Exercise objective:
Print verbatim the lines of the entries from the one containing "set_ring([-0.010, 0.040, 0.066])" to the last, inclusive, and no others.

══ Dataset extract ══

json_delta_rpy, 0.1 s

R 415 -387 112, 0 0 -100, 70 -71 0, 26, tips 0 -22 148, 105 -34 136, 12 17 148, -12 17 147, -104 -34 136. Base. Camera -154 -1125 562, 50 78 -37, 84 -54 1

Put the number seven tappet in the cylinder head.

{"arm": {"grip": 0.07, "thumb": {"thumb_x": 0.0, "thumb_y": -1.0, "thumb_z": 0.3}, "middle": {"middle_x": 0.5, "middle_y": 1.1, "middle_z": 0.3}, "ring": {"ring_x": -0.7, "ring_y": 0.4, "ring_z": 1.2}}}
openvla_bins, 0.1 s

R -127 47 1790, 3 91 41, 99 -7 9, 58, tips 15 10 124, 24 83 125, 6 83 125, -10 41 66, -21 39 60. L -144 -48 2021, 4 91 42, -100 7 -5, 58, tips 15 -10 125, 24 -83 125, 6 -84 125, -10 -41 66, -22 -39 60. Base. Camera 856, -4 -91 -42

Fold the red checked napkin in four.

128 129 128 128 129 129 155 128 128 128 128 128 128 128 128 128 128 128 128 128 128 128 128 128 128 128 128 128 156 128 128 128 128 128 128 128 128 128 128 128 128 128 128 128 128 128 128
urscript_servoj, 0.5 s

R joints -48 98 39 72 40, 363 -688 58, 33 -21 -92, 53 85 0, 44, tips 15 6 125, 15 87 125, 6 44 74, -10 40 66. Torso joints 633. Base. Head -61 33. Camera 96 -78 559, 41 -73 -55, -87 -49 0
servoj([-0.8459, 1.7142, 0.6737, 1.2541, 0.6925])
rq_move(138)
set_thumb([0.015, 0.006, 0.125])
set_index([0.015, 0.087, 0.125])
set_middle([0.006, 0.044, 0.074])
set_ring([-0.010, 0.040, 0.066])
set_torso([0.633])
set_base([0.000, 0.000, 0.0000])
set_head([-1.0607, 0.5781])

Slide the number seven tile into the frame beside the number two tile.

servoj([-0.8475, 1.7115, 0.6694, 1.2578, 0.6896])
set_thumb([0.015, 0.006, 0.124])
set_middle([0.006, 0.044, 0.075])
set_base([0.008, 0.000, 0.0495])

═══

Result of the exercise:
set_ring([-0.010, 0.040, 0.066])
set_torso([0.633])
set_base([0.000, 0.000, 0.0000])
set_head([-1.0607, 0.5781])

Slide the number seven tile into the frame beside the number two tile.

servoj([-0.8475, 1.7115, 0.6694, 1.2578, 0.6896])
set_thumb([0.015, 0.006, 0.124])
set_middle([0.006, 0.044, 0.075])
set_base([0.008, 0.000, 0.0495])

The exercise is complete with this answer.